Removing import duties on 98.5% of tariff lines and simplifying procedures on EU goods exports to Indonesia, including key exports such as cars and agri-food products.

Allowing EU companies to provide services with full ownership in key sectors such as computers and telecommunications.

Opening up new opportunities for EU investments into Indonesia, notably in strategic sectors such as electric vehicles, electronics, and pharmaceuticals, thereby fostering the integration of both side's supply and value chains.

Protecting intellectual property such as trademarks, which allows EU companies to safeguard their brand identity and reputation, ensures remedies against infringers and provides effective tools to combat counterfeit products, helping small businesses with dedicated provisions and benefitting Indonesian consumers.

A major win for European farmers: boosting EU exports and protecting EU sensitivities

The deal will give EU farmers much better opportunities to sell their produce in Indonesia thanks to the elimination of tariffs on major EU exports such as dairy products, meats, fruit and vegetables and a wide range of processed foods.

It will also protect 221 EU, and 72 Indonesian, agricultural and food geographical indications (‘GIs').
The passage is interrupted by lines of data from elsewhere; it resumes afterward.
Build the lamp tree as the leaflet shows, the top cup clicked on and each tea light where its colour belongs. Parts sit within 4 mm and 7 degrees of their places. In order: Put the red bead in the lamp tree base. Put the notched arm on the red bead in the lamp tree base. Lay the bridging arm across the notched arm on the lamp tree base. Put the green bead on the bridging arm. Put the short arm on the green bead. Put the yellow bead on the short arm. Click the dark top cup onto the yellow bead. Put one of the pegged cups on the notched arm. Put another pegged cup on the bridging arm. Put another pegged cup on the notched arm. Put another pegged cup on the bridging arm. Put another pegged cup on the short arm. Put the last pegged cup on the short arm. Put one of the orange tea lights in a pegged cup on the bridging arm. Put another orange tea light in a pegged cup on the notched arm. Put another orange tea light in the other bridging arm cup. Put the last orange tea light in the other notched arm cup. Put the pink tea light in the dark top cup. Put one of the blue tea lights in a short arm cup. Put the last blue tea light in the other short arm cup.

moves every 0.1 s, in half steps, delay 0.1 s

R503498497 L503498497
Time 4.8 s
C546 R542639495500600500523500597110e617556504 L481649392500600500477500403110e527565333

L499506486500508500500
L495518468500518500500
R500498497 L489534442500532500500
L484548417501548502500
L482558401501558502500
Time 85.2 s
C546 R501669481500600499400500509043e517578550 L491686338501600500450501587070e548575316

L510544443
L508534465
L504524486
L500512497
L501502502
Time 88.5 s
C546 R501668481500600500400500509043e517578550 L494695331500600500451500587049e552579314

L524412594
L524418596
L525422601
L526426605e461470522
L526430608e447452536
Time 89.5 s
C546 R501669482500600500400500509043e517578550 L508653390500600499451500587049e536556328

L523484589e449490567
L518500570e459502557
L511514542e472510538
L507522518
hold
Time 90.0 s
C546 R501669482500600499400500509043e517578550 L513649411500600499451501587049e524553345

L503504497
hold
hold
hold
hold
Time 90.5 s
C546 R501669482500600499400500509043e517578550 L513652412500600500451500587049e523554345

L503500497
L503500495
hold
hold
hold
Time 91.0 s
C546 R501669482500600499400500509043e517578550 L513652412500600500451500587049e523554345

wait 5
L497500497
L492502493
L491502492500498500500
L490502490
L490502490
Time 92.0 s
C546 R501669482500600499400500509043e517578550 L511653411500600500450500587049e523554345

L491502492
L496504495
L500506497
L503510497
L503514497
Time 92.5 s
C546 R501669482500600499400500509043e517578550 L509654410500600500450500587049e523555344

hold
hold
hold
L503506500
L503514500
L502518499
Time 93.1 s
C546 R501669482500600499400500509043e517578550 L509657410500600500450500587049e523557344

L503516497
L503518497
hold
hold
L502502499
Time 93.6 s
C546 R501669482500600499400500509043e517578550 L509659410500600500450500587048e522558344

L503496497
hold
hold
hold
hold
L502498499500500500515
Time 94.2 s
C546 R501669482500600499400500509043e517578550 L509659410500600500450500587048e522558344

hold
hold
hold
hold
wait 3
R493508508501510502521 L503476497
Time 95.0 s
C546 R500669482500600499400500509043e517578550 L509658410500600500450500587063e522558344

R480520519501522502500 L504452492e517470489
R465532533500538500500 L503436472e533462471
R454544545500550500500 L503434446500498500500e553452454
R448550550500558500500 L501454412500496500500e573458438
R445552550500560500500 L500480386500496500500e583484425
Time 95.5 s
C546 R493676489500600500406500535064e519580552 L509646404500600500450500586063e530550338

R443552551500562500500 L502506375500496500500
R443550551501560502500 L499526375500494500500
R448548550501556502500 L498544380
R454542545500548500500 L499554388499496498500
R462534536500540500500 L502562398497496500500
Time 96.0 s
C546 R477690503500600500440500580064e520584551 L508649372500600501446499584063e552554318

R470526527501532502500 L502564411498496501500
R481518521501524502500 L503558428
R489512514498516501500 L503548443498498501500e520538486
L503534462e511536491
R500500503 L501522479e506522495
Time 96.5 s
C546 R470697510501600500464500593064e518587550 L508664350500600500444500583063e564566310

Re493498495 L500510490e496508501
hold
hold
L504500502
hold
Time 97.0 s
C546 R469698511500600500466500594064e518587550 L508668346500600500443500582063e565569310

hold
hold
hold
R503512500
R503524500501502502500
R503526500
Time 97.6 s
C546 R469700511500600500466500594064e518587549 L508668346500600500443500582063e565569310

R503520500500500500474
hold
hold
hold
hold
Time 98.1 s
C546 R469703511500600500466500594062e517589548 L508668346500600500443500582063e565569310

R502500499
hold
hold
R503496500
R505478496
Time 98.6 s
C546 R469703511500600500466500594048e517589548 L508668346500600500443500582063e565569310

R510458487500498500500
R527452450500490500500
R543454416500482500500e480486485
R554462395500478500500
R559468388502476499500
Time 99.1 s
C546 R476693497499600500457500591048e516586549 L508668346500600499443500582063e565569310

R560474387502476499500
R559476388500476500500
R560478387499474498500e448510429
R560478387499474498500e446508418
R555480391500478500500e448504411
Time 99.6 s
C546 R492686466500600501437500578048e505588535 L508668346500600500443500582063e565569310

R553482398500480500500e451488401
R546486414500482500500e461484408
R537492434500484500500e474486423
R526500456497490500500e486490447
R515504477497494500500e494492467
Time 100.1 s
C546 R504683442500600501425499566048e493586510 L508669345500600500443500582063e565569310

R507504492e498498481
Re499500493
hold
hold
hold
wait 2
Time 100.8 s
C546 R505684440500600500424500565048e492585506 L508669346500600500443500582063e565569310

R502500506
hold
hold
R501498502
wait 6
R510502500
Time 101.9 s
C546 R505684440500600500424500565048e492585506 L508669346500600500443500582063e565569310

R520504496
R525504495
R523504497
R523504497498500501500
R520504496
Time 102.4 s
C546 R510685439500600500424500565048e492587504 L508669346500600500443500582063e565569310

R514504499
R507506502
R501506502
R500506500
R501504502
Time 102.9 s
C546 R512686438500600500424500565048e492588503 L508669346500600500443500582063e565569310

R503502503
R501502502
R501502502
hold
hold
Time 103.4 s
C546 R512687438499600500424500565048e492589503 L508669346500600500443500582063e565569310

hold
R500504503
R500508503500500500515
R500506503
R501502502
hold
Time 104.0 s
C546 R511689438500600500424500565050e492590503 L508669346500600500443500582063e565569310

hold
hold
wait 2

Finally, it protects sensitive agri-food products such as rice, sugar and fresh bananas where existing tariffs are maintained and limits the access to the EU market for other sensitive products through carefully calibrated quotas.

Except for imports of Indonesian crops that are not grown in the EU, the EU already exports more agri-food products to Indonesia than it imports, with exports of €1 billion per year.

A deal for sustainable growth and development

The EU-Indonesia CEPA has a strong sustainability pillar, fully integrating the objectives of the EU Trade and Sustainable Development (TSD) review, with respect to commitments on climate, the environment, workers' rights and their enforceability.

The deal sets the Paris Agreement as an essential element and promotes trade and investment in products vital for environmental and climate objectives, including renewable energy and low-carbon technologies.

The CEPA sets a platform for cooperation, dialogue, and trade facilitation on an array of trade-related environmental and climate issues, including in the palm oil sector.

This brings unprecedented opportunities to advance the conversation on sustainability between the EU and Indonesia, and to ensure that increased trade, social protection and sound environmental governance go hand in hand.

Secure and sustainable critical raw materials supply

Indonesia is a world-leading producer of raw materials, many of which are vital to the green and digital sectors. The deal strengthens predictable, reliable and sustainable supply chains, including through reduced tariffs, facilitation of exports, environmental impact assessments, and advanced cooperation.

Next steps

The negotiated draft texts will be published shortly. These texts will go through legal revision and translation into all official EU languages. The European Commission will then put forward its proposal to the Council for the signature and conclusion of the CEPA and the IPA. Once adopted by the Council, the EU and Indonesia can sign the agreements.

Following the signature, the texts will be transmitted to the European Parliament for consent. After the consent by the European Parliament, and once Indonesia also ratifies them, the CEPA and IPA can enter into force.

Background

Negotiations for an FTA with Indonesia started in July 2016. The 19th and last formal negotiating round was held in July 2024, followed by intersessional discussions at technical and political level. Presidents von der Leyen and Prabowo reached a political agreement on the conclusion of the FTA in July 2025, leading up to the conclusion of the negotiations on 23 September 2025.